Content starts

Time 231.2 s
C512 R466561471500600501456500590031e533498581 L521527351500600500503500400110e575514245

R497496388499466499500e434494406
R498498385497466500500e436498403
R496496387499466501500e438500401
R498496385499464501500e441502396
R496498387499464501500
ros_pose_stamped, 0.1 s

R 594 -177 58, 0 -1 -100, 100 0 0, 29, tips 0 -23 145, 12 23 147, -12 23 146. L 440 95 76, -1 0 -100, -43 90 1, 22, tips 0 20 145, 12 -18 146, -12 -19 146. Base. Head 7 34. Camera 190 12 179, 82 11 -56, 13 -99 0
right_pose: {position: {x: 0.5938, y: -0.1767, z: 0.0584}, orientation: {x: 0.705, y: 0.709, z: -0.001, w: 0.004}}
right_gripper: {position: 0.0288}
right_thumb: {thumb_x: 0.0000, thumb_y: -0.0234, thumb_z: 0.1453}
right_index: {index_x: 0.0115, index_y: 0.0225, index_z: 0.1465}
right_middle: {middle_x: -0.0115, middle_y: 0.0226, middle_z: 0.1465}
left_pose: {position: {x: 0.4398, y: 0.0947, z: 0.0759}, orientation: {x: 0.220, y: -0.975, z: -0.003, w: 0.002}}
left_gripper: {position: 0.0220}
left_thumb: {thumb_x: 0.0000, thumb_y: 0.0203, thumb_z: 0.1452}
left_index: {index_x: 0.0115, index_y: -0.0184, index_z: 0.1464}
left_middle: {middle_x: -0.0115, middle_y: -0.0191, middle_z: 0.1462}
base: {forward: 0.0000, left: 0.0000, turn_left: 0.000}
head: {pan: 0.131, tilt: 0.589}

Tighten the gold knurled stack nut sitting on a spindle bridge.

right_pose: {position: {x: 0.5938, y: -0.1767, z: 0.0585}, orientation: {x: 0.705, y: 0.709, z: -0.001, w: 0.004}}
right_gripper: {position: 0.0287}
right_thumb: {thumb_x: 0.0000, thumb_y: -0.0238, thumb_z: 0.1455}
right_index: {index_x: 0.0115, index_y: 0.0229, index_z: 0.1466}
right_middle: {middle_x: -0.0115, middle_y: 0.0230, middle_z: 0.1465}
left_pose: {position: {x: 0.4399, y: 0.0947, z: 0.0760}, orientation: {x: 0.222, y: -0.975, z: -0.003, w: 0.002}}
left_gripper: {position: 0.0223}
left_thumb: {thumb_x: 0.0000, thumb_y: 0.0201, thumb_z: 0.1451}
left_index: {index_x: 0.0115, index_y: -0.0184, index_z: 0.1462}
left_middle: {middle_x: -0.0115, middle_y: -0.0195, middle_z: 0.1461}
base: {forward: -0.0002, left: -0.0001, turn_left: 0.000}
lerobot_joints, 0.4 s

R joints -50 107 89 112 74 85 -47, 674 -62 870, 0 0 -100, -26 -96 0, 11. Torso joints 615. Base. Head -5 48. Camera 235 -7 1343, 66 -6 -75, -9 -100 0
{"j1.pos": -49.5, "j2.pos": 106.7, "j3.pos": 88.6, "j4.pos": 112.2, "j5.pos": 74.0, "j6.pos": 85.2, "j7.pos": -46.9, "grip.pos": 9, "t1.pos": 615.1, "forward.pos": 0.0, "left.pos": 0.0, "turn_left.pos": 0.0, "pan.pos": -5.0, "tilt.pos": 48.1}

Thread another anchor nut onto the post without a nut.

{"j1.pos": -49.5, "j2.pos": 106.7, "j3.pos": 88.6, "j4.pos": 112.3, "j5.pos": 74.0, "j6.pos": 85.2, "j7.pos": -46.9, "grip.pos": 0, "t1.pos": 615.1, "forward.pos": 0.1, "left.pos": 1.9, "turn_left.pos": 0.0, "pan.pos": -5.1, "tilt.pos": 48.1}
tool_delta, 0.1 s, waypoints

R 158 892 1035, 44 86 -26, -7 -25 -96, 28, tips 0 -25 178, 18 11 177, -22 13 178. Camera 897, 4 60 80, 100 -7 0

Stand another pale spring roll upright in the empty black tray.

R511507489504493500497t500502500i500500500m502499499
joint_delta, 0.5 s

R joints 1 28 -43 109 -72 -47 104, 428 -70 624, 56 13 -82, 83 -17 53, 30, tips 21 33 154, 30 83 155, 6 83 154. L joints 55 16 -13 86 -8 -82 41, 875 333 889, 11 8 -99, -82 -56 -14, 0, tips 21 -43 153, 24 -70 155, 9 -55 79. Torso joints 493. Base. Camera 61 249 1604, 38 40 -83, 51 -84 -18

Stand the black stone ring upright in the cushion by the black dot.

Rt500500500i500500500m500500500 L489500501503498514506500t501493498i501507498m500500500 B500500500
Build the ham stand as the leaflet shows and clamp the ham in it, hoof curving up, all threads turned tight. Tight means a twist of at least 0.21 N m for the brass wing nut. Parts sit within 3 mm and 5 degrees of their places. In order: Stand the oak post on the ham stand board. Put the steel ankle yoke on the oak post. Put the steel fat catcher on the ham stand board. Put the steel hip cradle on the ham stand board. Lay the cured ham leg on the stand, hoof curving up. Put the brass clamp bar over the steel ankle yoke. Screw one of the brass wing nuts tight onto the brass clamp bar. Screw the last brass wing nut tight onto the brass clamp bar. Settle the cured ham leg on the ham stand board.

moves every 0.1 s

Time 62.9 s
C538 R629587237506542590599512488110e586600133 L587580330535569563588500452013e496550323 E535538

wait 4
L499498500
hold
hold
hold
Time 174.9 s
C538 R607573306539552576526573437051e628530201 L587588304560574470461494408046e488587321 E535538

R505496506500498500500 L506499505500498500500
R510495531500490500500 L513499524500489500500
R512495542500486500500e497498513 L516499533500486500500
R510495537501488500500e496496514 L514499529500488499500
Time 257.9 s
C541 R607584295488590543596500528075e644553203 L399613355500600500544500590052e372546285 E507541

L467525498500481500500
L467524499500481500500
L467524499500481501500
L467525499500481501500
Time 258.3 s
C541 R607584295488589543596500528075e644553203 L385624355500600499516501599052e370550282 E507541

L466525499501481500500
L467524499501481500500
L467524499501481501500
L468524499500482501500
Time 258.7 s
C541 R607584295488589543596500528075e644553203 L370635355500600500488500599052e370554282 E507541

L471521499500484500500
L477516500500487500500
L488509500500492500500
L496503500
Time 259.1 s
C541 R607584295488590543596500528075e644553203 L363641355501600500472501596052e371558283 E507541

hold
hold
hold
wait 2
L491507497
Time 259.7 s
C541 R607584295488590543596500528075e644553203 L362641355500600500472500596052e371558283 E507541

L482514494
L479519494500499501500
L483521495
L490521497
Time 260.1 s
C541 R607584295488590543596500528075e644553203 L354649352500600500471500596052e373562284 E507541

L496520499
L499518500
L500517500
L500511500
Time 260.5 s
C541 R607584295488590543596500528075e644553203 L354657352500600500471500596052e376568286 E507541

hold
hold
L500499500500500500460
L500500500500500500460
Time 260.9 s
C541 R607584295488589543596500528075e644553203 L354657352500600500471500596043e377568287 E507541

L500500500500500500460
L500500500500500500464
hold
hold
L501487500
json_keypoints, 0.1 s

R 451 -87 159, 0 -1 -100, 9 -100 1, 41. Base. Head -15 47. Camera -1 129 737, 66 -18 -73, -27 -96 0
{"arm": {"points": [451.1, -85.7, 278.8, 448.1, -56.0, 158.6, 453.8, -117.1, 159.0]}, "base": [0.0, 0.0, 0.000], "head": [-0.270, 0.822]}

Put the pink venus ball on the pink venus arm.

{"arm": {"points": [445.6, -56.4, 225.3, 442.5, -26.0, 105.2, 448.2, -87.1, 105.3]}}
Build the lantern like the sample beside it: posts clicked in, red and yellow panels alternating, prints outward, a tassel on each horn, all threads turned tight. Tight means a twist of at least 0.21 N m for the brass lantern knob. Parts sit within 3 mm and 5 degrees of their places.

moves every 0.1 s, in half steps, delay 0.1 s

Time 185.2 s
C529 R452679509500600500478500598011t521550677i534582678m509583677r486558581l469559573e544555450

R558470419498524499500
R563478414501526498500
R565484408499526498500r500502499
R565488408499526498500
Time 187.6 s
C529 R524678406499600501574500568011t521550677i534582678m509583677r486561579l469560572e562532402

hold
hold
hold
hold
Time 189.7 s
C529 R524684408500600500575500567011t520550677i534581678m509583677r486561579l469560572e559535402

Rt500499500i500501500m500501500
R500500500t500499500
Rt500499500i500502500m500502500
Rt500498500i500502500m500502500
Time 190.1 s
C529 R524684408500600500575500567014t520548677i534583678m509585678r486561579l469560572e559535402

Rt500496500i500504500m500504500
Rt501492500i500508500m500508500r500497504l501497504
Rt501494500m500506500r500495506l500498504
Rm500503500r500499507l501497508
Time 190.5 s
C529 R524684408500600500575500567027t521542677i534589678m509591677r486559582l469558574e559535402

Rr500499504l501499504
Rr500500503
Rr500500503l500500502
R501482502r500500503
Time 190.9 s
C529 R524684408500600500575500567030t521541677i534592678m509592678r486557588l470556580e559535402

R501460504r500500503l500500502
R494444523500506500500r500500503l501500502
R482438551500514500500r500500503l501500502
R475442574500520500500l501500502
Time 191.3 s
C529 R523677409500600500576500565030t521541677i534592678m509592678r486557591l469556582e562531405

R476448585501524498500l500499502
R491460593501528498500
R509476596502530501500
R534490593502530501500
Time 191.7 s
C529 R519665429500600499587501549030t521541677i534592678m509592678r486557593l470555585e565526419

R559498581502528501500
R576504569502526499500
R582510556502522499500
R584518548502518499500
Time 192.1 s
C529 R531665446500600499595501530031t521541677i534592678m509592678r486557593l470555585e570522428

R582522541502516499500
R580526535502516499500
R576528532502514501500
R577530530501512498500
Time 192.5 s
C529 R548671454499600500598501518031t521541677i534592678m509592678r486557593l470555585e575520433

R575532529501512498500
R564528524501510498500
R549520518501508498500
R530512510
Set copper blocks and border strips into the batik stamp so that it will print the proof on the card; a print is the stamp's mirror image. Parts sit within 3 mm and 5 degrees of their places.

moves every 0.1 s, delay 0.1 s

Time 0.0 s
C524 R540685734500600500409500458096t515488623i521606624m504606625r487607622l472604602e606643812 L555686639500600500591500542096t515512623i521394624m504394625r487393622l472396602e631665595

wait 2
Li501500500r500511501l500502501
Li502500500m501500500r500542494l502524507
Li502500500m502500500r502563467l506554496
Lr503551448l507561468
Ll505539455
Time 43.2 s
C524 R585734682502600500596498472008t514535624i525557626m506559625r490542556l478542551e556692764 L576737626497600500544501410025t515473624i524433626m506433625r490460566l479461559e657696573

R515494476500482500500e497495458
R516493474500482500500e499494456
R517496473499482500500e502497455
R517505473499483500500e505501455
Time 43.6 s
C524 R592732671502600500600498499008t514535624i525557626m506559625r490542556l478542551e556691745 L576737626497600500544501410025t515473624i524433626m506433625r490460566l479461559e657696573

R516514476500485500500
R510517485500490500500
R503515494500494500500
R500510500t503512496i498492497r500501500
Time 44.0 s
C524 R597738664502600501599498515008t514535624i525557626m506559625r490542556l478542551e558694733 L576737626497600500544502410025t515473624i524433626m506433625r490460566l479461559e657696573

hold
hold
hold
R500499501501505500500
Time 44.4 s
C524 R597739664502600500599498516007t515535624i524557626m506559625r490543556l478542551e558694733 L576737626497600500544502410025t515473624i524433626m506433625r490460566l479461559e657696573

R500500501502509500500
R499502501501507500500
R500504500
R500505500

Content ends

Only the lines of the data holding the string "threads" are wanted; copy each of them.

Build the ham stand as the leaflet shows and clamp the ham in it, hoof curving up, all threads turned tight. Tight means a twist of at least 0.21 N m for the brass wing nut. Parts sit within 3 mm and 5 degrees of their places. In order: Stand the oak post on the ham stand board. Put the steel ankle yoke on the oak post. Put the steel fat catcher on the ham stand board. Put the steel hip cradle on the ham stand board. Lay the cured ham leg on the stand, hoof curving up. Put the brass clamp bar over the steel ankle yoke. Screw one of the brass wing nuts tight onto the brass clamp bar. Screw the last brass wing nut tight onto the brass clamp bar. Settle the cured ham leg on the ham stand board.
Build the lantern like the sample beside it: posts clicked in, red and yellow panels alternating, prints outward, a tassel on each horn, all threads turned tight. Tight means a twist of at least 0.21 N m for the brass lantern knob. Parts sit within 3 mm and 5 degrees of their places.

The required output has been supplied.